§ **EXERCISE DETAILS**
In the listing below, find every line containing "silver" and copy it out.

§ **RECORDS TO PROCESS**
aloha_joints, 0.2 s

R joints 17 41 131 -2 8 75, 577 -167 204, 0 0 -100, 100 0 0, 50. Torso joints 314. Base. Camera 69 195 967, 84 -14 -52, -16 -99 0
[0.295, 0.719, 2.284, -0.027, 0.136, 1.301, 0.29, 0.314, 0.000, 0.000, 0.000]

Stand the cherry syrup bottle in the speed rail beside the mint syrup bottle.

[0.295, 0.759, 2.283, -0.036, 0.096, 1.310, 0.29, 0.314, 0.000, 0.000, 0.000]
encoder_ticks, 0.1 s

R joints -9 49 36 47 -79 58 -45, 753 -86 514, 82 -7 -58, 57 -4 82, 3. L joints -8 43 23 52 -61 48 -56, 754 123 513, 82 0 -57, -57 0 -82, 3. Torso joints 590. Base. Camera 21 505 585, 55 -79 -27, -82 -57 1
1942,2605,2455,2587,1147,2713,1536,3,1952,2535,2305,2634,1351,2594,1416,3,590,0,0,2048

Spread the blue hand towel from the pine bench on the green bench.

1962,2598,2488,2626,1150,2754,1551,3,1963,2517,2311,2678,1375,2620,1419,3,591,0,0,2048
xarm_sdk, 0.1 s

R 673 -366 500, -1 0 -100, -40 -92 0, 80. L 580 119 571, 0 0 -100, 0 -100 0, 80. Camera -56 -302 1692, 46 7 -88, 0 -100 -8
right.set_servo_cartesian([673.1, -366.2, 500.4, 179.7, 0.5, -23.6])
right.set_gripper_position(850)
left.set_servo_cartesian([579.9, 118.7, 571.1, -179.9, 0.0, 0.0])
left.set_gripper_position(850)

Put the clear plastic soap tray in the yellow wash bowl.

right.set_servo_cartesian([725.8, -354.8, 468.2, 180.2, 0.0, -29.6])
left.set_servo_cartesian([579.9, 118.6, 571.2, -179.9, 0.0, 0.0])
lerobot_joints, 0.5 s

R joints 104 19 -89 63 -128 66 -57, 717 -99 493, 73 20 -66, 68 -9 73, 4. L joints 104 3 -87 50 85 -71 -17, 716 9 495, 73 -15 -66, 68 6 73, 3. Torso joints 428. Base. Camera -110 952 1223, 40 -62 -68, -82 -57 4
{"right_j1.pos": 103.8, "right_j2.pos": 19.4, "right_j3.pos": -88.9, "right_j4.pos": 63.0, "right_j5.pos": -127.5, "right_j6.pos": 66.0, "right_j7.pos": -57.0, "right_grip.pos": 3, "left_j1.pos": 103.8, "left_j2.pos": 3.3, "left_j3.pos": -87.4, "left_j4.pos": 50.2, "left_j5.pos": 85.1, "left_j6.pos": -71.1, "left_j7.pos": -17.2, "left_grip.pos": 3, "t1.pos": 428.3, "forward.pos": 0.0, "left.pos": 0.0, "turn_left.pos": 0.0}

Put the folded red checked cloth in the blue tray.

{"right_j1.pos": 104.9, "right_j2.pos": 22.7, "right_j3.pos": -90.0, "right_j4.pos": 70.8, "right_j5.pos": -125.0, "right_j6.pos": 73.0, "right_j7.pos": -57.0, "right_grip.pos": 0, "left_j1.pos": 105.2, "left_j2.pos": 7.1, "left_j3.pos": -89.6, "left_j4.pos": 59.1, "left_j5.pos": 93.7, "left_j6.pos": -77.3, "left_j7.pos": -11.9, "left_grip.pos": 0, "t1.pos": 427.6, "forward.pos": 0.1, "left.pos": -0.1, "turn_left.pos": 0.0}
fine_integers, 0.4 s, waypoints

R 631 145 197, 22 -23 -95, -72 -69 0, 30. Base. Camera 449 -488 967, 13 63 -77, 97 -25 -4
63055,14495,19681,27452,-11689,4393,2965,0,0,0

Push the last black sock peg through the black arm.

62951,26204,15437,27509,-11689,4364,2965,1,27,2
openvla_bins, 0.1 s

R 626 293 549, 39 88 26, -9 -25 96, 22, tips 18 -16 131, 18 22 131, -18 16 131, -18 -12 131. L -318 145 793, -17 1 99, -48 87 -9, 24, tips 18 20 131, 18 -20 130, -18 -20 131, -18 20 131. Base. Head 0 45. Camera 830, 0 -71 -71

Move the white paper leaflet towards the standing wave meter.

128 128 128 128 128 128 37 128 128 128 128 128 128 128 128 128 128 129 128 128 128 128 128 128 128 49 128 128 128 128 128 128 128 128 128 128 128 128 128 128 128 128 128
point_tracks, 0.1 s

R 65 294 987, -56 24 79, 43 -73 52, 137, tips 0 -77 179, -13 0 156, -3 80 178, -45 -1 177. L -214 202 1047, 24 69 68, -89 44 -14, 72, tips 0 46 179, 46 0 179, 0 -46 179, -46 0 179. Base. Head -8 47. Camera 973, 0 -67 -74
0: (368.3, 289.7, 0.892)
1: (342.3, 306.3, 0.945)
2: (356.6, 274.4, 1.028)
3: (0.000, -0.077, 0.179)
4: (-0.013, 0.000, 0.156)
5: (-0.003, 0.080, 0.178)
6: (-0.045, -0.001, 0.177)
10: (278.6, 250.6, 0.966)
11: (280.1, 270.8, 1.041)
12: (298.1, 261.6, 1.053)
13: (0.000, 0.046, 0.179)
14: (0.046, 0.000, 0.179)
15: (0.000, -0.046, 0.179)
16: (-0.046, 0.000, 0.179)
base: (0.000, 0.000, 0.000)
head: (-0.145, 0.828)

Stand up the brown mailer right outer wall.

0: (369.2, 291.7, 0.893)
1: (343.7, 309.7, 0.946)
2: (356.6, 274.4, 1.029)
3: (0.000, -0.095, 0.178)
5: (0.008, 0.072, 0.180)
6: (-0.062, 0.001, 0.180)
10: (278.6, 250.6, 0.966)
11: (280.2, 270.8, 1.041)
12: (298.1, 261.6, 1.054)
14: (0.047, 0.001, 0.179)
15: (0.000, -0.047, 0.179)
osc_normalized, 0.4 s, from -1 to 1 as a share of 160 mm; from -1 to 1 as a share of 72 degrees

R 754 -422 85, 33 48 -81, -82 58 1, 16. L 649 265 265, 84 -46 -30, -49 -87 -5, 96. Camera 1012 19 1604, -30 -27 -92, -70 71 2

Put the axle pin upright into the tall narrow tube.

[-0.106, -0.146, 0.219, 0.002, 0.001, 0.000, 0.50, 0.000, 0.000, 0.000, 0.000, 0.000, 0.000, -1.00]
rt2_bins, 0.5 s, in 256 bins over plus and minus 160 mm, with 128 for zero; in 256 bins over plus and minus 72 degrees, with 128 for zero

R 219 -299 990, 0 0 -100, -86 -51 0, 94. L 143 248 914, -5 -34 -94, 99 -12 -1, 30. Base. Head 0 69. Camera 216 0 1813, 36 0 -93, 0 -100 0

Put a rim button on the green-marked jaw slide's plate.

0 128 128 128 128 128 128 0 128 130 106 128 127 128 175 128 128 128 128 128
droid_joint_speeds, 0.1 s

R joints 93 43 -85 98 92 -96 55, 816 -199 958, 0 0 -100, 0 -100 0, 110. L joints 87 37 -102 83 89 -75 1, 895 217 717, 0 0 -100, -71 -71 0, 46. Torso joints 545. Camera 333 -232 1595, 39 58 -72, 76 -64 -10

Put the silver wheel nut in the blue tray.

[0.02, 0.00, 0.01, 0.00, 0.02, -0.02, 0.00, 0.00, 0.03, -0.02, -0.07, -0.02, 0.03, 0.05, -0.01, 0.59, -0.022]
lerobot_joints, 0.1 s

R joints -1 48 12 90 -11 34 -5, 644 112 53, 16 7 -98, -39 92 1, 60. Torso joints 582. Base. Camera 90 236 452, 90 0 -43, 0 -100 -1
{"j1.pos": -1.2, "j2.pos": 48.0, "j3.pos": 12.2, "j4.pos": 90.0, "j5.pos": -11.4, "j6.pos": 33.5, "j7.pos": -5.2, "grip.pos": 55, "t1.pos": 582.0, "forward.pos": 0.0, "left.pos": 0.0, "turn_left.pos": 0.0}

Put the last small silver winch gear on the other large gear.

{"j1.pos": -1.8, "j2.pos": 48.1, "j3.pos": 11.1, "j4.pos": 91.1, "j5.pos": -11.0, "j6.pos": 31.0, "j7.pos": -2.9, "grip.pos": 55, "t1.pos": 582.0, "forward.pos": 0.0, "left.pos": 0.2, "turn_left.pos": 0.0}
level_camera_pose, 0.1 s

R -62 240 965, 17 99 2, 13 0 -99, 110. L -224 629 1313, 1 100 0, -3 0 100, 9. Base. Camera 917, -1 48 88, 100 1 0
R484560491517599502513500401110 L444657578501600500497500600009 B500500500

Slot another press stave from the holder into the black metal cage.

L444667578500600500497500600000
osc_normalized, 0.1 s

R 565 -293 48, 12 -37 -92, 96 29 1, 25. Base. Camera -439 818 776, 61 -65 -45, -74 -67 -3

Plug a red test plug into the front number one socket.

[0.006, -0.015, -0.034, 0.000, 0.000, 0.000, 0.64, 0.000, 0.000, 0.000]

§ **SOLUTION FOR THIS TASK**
Put the silver wheel nut in the blue tray.
Put the last small silver winch gear on the other large gear.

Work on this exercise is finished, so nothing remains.